Gezek, dernek üyelerinden Sebahat Mutlu'nun sunumlarıyla başladı, Bursa Dostluk-Gezek Musiki Derneği Başkanı Ömer Lapacı'nın hoş geldiniz konuşması ile devam etti. Lapacı, Gezek Kültürü'nün UNESCO İnsanlığın Somut Olmayan Kültürel Mirası Temsilî Listesi'nde Geleneksel Sohbet Toplantıları adı altında Ulusal Envanterde kayıt altına alındığının altını çizdi.
Konuklara, bizler niçin gezekçiyiz biliyor musunuz diye sordu. Sorduğu sorunun cevabını kendisi verdi.
 Bursa Dostluk-Gezek Musiki Derneği Başkanı Ömer Lapacı
Dostluk için mi? Hayır'
Kültürümüze sahip çıkmak için mi? Hayır!
Türk Sanat Müziği dinlemek ve icra etmek için mi? Hayır!
İnsanlara hizmet etmek için mi? Hayır!
Ülkemize sahip çıkmak için mi? Hayır!
Geziler yapmak için mi? Hayır!
Evet, bunların hepsine tek tek, Hayır!
Bizler, bütün bunların hepsinin bir arada olduğuna inandığımız için gezekçi olduk. Bunların hepsini birlikte yaşadığımız için de gezeğimize sahip çıkıyoruz. 

Medyada Gezek
Gazete Duvar'dan Pelin Akdemir'in Bursa Dostluk-Gezek Musiki Derneği Başkanı Ömer Lapacı ve üyelerle yaptığı özel haberde Lapacı, “Biz bir kültür grubuyuz.

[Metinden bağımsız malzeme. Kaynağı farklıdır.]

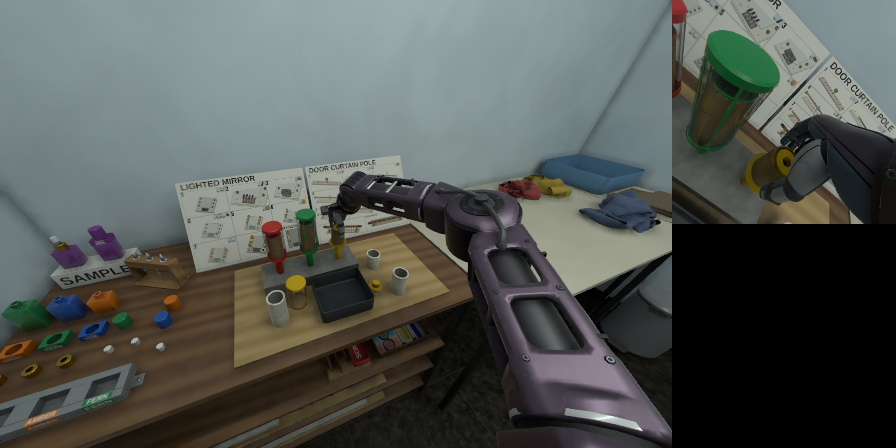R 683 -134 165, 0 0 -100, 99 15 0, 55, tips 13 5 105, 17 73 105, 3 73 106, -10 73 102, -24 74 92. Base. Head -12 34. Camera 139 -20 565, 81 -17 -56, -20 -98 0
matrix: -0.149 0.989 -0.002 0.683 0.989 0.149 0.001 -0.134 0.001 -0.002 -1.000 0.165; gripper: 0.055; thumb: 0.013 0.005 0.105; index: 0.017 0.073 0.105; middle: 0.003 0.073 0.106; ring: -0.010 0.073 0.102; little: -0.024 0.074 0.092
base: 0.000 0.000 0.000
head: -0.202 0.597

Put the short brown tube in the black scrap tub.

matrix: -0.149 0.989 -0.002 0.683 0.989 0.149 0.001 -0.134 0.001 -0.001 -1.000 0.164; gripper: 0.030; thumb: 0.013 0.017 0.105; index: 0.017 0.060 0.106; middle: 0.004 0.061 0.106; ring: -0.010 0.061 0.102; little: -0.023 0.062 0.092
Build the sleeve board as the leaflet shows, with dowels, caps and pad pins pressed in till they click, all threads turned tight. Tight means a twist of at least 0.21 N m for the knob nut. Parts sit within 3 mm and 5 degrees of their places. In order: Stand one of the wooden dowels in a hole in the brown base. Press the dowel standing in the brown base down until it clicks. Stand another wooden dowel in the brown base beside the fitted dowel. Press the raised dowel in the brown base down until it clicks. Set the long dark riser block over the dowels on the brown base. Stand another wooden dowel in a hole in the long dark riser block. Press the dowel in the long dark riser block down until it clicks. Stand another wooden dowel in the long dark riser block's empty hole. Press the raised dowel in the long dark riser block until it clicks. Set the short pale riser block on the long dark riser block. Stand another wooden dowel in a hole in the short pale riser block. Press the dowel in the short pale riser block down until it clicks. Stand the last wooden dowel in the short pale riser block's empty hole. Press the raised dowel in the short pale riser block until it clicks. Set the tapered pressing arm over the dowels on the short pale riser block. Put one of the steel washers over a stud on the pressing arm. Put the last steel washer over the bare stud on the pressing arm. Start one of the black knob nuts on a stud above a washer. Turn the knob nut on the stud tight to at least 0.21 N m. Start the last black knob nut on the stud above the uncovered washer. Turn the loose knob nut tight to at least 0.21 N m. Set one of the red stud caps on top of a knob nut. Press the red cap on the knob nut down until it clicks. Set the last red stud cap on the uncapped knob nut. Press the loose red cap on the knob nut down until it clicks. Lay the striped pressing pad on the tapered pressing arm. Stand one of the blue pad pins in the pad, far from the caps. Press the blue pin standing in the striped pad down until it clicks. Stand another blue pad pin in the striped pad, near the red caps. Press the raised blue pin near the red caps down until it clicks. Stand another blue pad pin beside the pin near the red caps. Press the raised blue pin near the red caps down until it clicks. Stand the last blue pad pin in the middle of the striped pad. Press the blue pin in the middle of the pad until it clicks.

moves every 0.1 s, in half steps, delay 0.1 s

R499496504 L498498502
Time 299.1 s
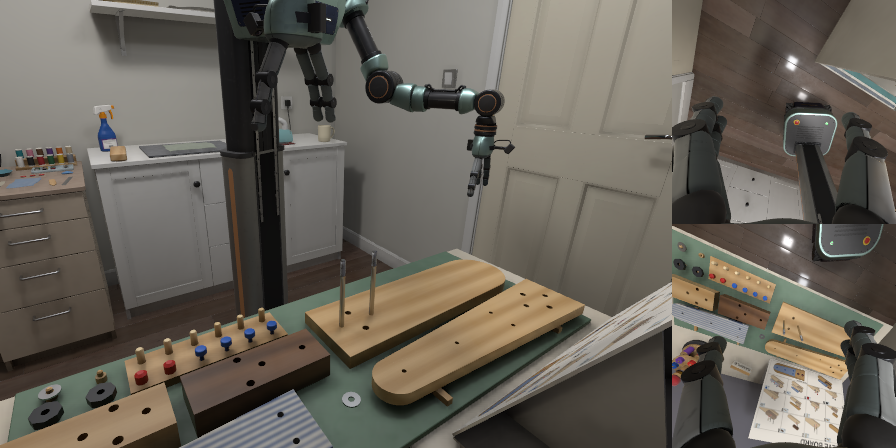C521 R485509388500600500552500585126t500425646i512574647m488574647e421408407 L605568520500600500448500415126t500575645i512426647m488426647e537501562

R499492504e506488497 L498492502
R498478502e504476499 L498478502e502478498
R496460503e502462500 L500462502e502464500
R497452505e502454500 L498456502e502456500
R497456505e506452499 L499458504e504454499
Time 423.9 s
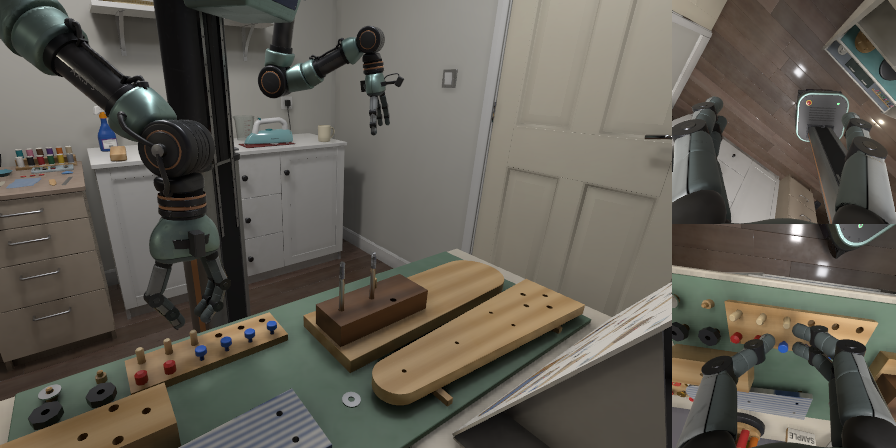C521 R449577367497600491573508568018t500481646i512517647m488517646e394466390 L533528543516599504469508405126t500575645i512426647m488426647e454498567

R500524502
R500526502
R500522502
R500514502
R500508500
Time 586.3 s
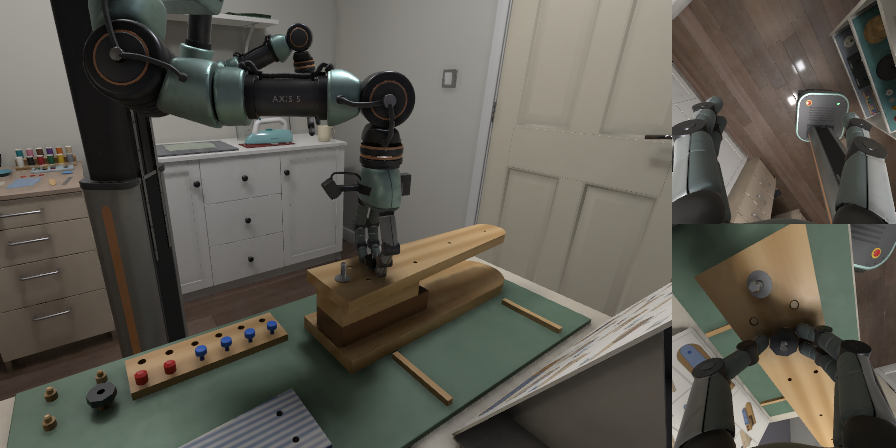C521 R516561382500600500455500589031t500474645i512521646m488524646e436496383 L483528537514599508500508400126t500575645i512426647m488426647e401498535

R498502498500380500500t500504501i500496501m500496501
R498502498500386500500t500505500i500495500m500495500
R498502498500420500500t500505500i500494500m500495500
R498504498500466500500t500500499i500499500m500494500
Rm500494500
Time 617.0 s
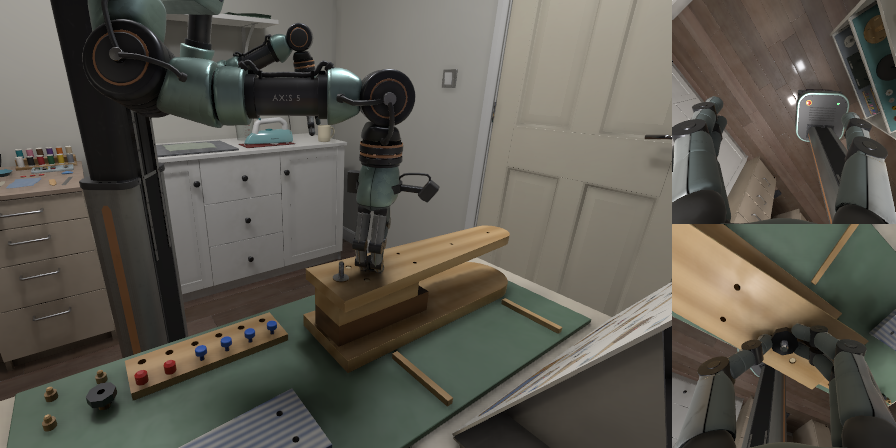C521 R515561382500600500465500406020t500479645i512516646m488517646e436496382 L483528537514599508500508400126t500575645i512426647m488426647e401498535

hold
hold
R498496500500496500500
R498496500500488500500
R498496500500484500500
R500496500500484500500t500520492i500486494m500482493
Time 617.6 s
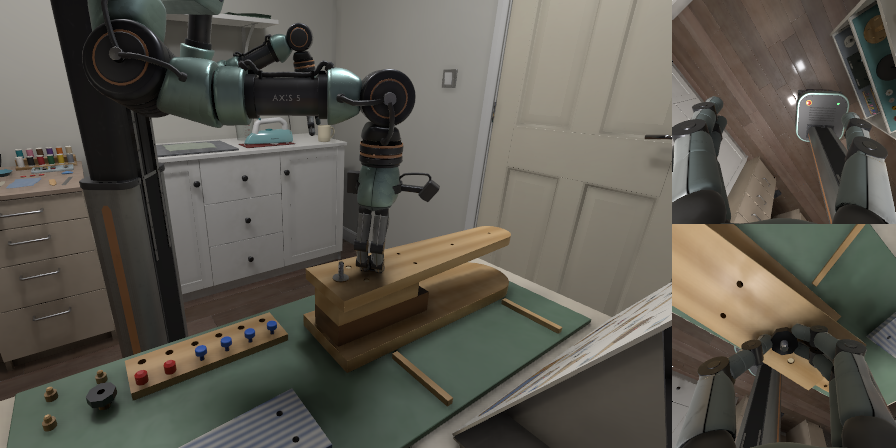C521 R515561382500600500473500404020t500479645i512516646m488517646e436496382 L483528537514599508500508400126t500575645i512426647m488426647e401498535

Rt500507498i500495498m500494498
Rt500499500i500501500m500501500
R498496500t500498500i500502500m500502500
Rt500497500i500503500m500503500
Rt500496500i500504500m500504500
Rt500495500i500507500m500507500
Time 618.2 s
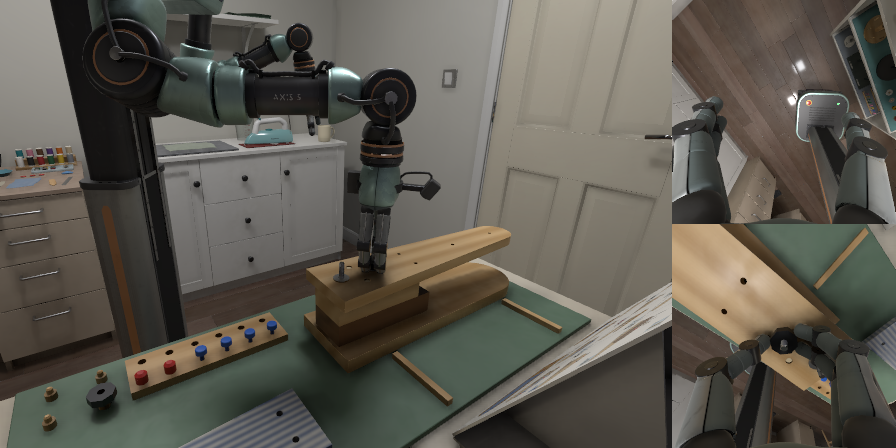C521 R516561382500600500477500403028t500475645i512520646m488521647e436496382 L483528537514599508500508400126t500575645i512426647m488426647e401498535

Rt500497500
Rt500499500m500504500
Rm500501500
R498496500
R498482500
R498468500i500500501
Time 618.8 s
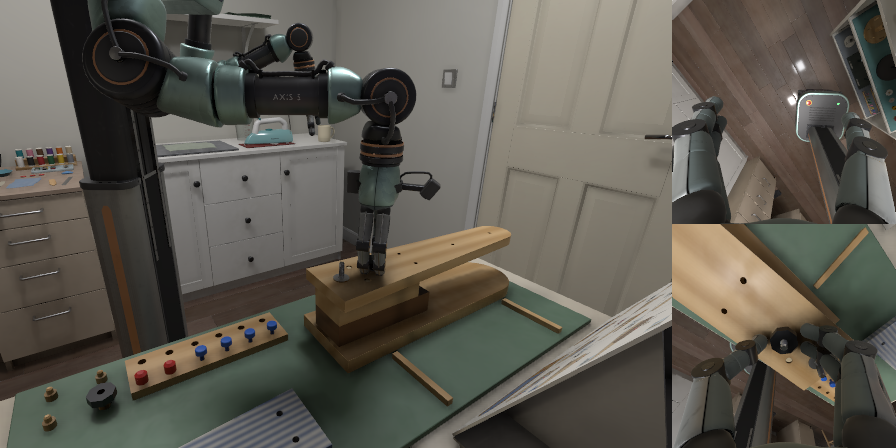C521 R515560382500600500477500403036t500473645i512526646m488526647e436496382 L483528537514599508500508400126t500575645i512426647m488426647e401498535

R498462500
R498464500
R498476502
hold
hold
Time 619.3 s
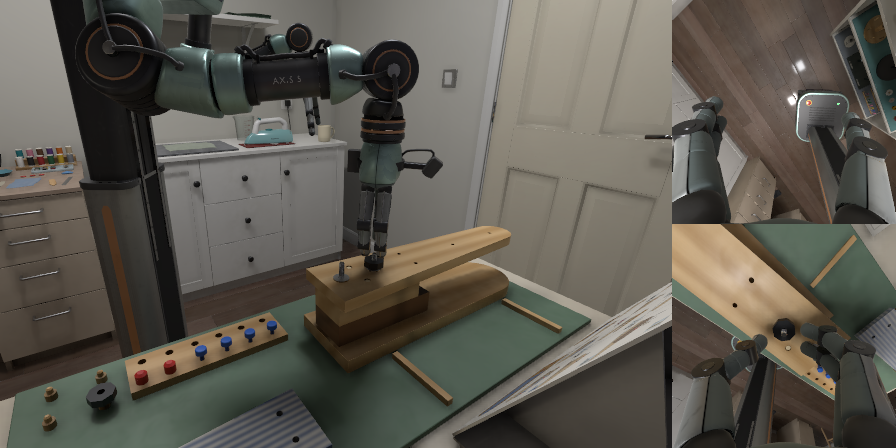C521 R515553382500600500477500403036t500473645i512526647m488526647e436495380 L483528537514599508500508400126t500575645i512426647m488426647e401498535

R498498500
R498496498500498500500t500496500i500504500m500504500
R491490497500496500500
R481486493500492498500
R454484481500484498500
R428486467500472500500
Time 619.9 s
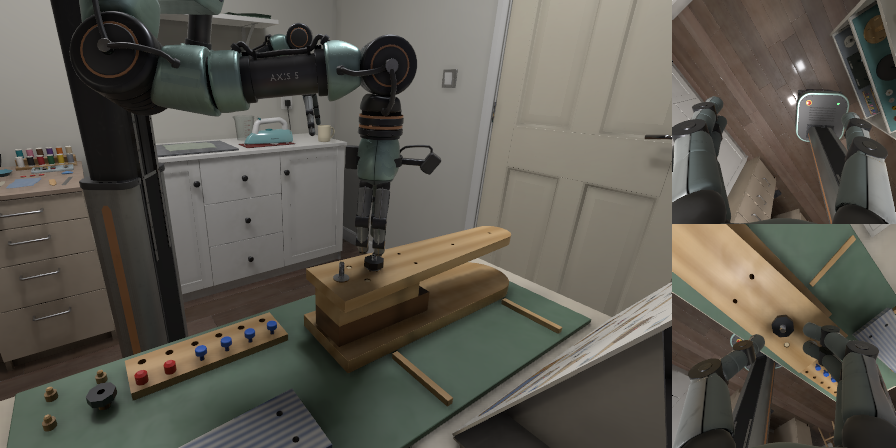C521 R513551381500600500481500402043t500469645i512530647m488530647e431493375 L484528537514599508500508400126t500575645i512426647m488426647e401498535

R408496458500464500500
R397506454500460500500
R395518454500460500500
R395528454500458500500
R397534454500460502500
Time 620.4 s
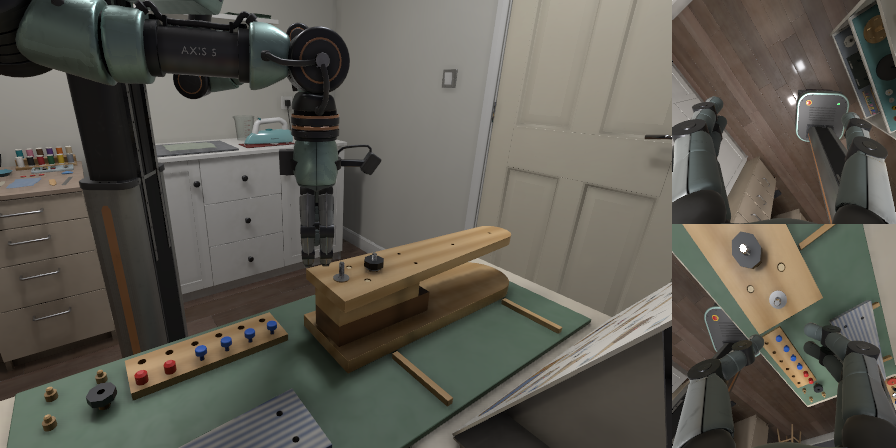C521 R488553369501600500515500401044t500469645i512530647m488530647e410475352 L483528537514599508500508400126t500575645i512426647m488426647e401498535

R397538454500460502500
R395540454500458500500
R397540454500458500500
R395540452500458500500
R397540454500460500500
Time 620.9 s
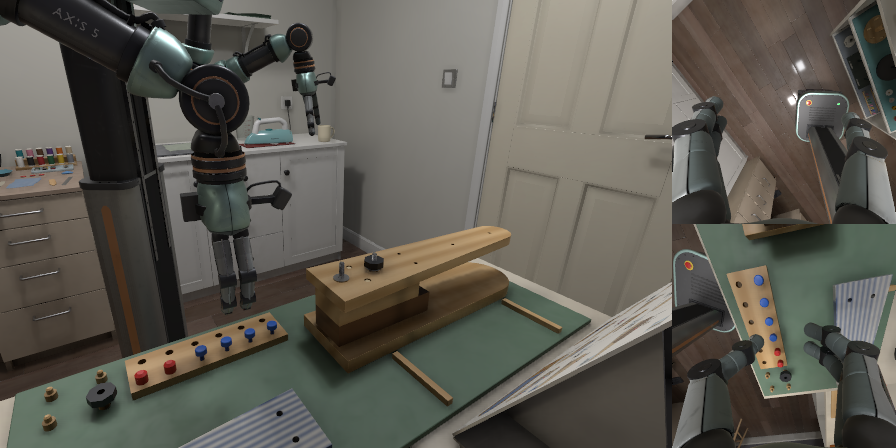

Bursa’ya has, 650 senelik bir kültürü inşa ediyoruz, rast, hicaz, nihavend gibi her hafta değişik fasıllar icra ediyoruz. Gezekler'de sınırlı sayıda katılımcı oluyor. Gezek'te spor, siyaset gibi tartışma konuları konuşulmaz. Arkadaşlıklar onun için devam eder. Biri siyasi parti överse derhal çıkartılır. Gezeklerin uzun süre devam etmesinin tek gayesi arkadaşlık, samimiyettir. Gezek gecelerinde içki ve sigara içilmez. Yalan söylenmez. Gezek'e üye olmak isteyen kişinin Gezek üyelerinden bir üye tarafından önerilmesi gerekiyor. Altı ay süresince aday üye olarak toplantılara katıldıktan sonra katılımının uygun olduğu düşünülen kişi, yelek giydirme merasimiyle asil üye olarak topluluğa kabul ediliyor.” demiş. 
Dernek üyelerinin bir örnek giydikleri koyu mavi yeleklerinin anlamı, mavinin doğada gökyüzünün ve okyanusların rengi olması imiş ve Türk Sanat Müziğine olan sevdalarının, tabiata olan saygılarının, ufuklarının genişliğinin göstergesi olarak seçilmiş.
Kravat ve yeleklerin sol göğüs cebindeki mendilin yeşil olmasının sebebi de; güven, huzur, umut, uyum, denge, yenilik simgesi ve Yeşil Bursa demekmiş.
İçlerine giydikleri beyaz gömlekler ise saflığı, temiz ruhu, bağımsızlığı, tarafsızlığı, eşitliği, birliği, güvenilirliği, karanlıktan arınmayı temsil ediyormuş.  
Gezek üyeleri sosyal medya sayfalarına "Burada yalnızca Türk Sanat Müziği icra edilir, tanıtılır." yazmışlar. Müziğin dışında bir şeyin konuşulmadığı gezeğin sloganı "Saz başlar, söz susar!" imiş. 
O gece, Bursa Dostluk Gezek Derneği'nin hazırladığı, gezekler, korolar, şefler ve sazendelerin tanıtıldığı ‘Bursa’da Musiki Kültürü’ kitabı da okuyucu ile buluştu.
(Kitap, Bursa’da Özhan Marketler’de satışa sunulmuş.)
"Söz sussun, saz başlasın"
Şimdi artık söz sustu, sazlar çalmaya, hanendeler söylemeye başladı. 
İlk eser Gezek şarkısı:
“Dostlar yine beraberiz, gezek akşamındayız. Meşk-i sefa ederiz, gezek akşamındayız. Ne dert kalır ne de hüzün, gezek akşamındayız.”
Ardından Türk Sanat Müziği'nin klasikleşmiş eserleri geldi. Gezek üyeleri ve konuklar hep birlikte söylediler şarkılarını. Konuklar arasında Bursa'nın koro şefleri, "Yarına Şans Ver Kulübü üyeleri" ve özel konuklar vardı. 
İlk bölümün ardından ikinci bölüm İhsan Bölük'ün yönetiminde, dernek üyelerinden Mustafa Güleç'in eşi Hatice Güleç'e ait yağlıboya bir tablonun açık artırması ile başladı.
Büyük çekişme sonrası tablo, gecenin ev sahipliğini yapan Hanoğlu ailesine, bağış bedeli de Güç-Kat Derneği'ne gitti…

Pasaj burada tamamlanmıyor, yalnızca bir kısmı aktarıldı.